Las rutinas no variaron. Las jornadas transcurrían entre hacer visitas médicas, partir leña con un hacha que tenían que devolver a Rocky cuando terminaban, cocinar y limpiar. De noche educaban a Emma, Kyra y Dylan delante del fuego. Adoptaron el hábito de contar un cuento basado en las experiencias de Jamie o Connie o de leerles un pasaje de algún libro de la biblioteca de Holland, que luego usaban como punto de partida para una lección. Una lectura de Caperucita Roja, por ejemplo, precipitó una sucesión de enseñanzas que se prolongó durante varios días. Conocían el color rojo, pero ¿qué sabían del resto de los colores y tonalidades? ¿Qué es una abuela y cómo se estructuran las familias? ¿Qué es una caperuza y cómo se llaman las demás prendas? ¿Qué es un lobo? ¿Por qué quería comerse a la abuela? ¿Por qué comemos nosotros? ¿Qué es la digestión? ¿Qué otros animales viven en el bosque, además del lobo? ¿Qué es un zoo? ¿Qué diferencia hay entre un cuento y una historia real? ¿Qué es un escritor? ¿Por qué lee libros la gente? ¿Cómo se hace el papel? ¿Qué es un invento? ¿Qué es una idea? En el proceso, los niños absorbían información como esponjas, creaban nuevos recuerdos y desarrollaban vocabulario y fluidez lingüística.

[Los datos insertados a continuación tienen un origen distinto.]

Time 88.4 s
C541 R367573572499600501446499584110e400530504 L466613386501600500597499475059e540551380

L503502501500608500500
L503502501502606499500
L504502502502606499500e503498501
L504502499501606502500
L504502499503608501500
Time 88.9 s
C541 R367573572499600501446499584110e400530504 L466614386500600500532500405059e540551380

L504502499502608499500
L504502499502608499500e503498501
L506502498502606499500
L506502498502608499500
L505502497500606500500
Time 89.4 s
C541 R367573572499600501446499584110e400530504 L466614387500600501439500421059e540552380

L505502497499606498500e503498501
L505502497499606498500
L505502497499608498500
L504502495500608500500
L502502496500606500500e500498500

Los reclutas de Holland, en cambio, solo aprendían la Biblia y la versión simplificada y aséptica de la historia estadounidense que él les ofrecía. Era como si coincidieran dos escuelas en el mismo barrio: una, sofisticada y progresista; la otra, anclada en un plan de estudios reducido y anquilosado.

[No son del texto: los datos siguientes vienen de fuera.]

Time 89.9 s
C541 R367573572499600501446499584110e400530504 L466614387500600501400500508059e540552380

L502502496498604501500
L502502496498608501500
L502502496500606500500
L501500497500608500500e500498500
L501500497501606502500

Los hombres de Streeter se mantenían ocupados cortando y apilando leña, cazando para conseguir carne fresca, pescando en el hielo del lago y patrullando el campamento a todas horas. En cuanto el lago se heló del todo, a Streeter se le ocurrió que Jamie y los demás podrían fugarse cruzando el hielo hasta el terreno vecino, de modo que los hombres instalaron vallas y alambradas en la orilla. Clavar postes en el suelo congelado era un trabajo arduo y agotador, y Jamie y Connie atendieron a varias personas aquejadas de ampollas sangrantes y dedos congelados.

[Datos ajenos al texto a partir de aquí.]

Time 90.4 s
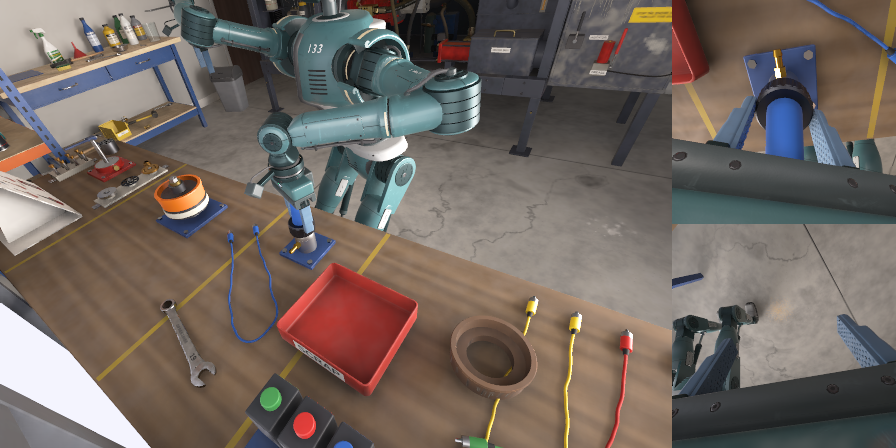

Por pura necesidad, Holland mandaba a Streeter fuera del campamento en misiones cada vez más frecuentes y lejanas para encontrar conservas, alimentos secos, jabón, vitaminas, desinfectantes, velas, pilas y papel higiénico. Streeter solía llevar consigo a Rocky y a Roger, y a veces se ausentaban durante dos o tres día seguidos. Al volver, el aliento les apestaba a alcohol, y en los sacos donde llevaban los víveres tintineaban las botellas. Holland hacía la vista gorda porque Streeter era el abastecedor. Y porque le tenía miedo.
Jamie intentaba no cruzarse con Streeter, cuyo comportamiento era cada vez más errático. Siempre había machacado verbalmente a los reclutas, pero empezaba a amenazar también a sus propios hombres. Y cada vez que veía a Jamie, simulaba una pistola con la mano y fingía que disparaba. Un centinela muy flaco llamado Jake, que siempre moqueaba, fue a ver a Jamie un día porque tenía tos y dolor en el pecho. El médico le hizo levantarse la chaqueta y la camisa y vio que tenía media espalda llena de cardenales. Le palpó la caja torácica y encontró una costilla rota.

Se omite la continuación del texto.